Les russes sont venus à Nice pour profiter de la douceur de son climat. Le fils du tsar était atteint de tuberculose, venu à Nice avec sa cour, il constitue une importante colonie. C’est sur la colline dite du Parc Impérial qu’un hôtel sera érigé pour loger les premiers touristes. A la mort du tsarévitch, un imposant tombeau est construit en sa mémoire en 1865. C’est à côté de sa sépulture que l’église orthodoxe sera édifiée.
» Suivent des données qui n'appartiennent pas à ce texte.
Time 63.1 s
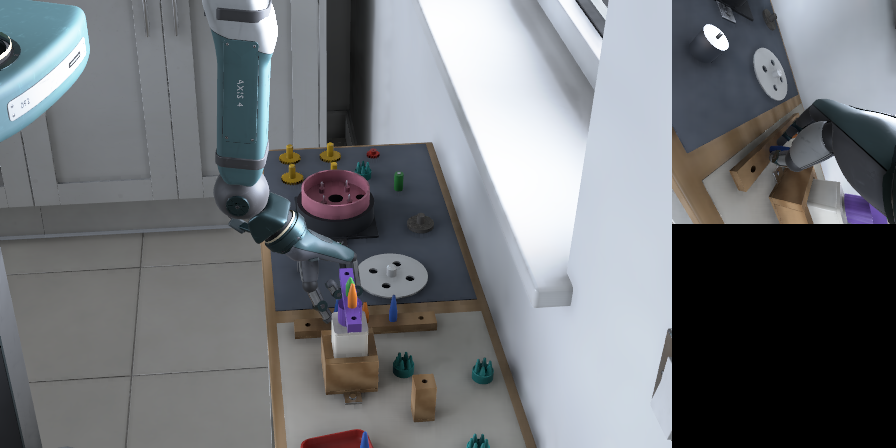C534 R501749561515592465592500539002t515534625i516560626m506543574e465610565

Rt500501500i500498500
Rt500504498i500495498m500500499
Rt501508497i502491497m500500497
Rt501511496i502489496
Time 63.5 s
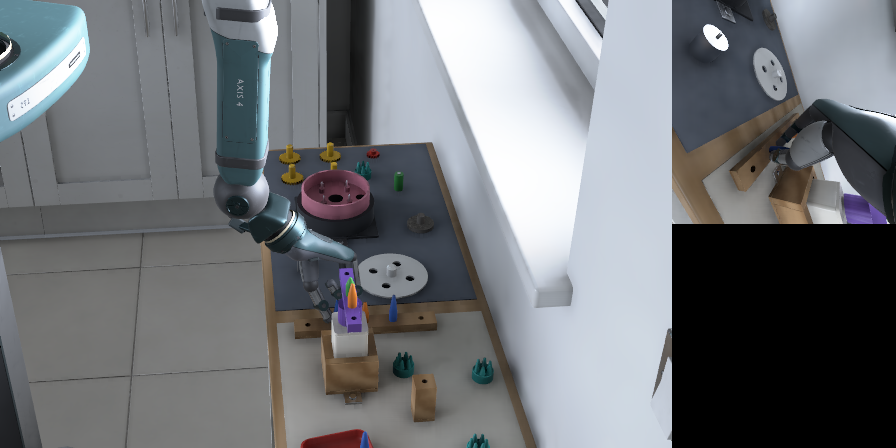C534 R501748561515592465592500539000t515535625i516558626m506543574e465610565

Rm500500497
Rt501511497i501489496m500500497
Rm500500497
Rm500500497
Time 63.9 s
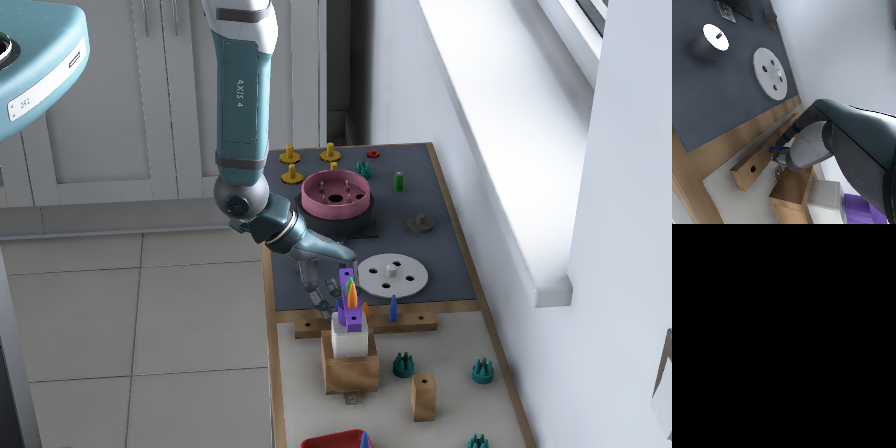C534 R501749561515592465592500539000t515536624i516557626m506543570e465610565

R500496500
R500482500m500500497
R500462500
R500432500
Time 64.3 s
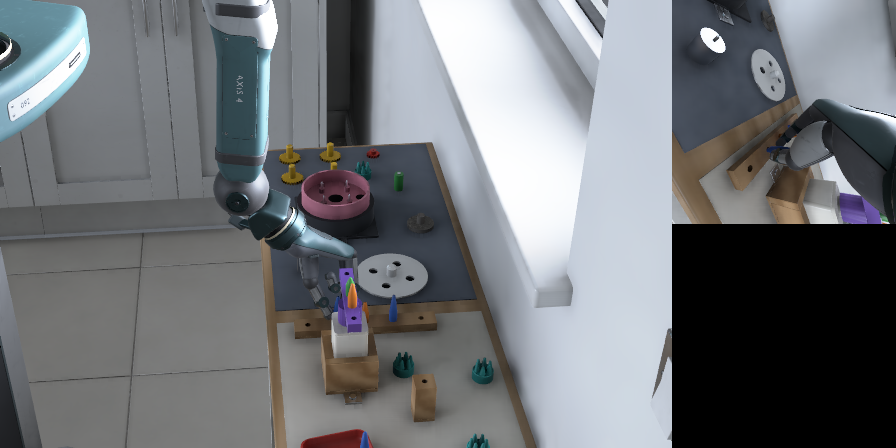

Avec les amis des musées de Nice et avec son Président, nous avons visité l’exposition qui rappelle plusieurs des étapes de l’implantation russe à Nice. Cette exposition animera quelque temps le musée Masséna. Monsieur Martin, nous a conté la destination des pièces consacrées à cette commémoration. Mais auparavant vous êtes priés de participer à l’inauguration de cette exposition :

Bien sûr, la construction successive de deux églises orthodoxes, montre l’importance de l’implantation Russe sur la Côte d’azur. La première église construite rue Longchamp s’avère rapidement être trop petite. La cathédrale Saint Nicolas va lui succéder avec ses superbes coupoles vernissées. Son architecte vient de Saint Petersburg : Mikhail Préobranjeski. Elle est présentée avec ses plans préparatoires, son inauguration, ses vues intérieures, ses tenues liturgiques. On note l’apparat qui orne de la tête aux pieds les prêtres orthodoxes si l’on compare avec les prêtres catholiques. Pour les religieux catholiques, l’apparat du costume est une donnée hiérarchique, qui commence au niveau de l’évêque.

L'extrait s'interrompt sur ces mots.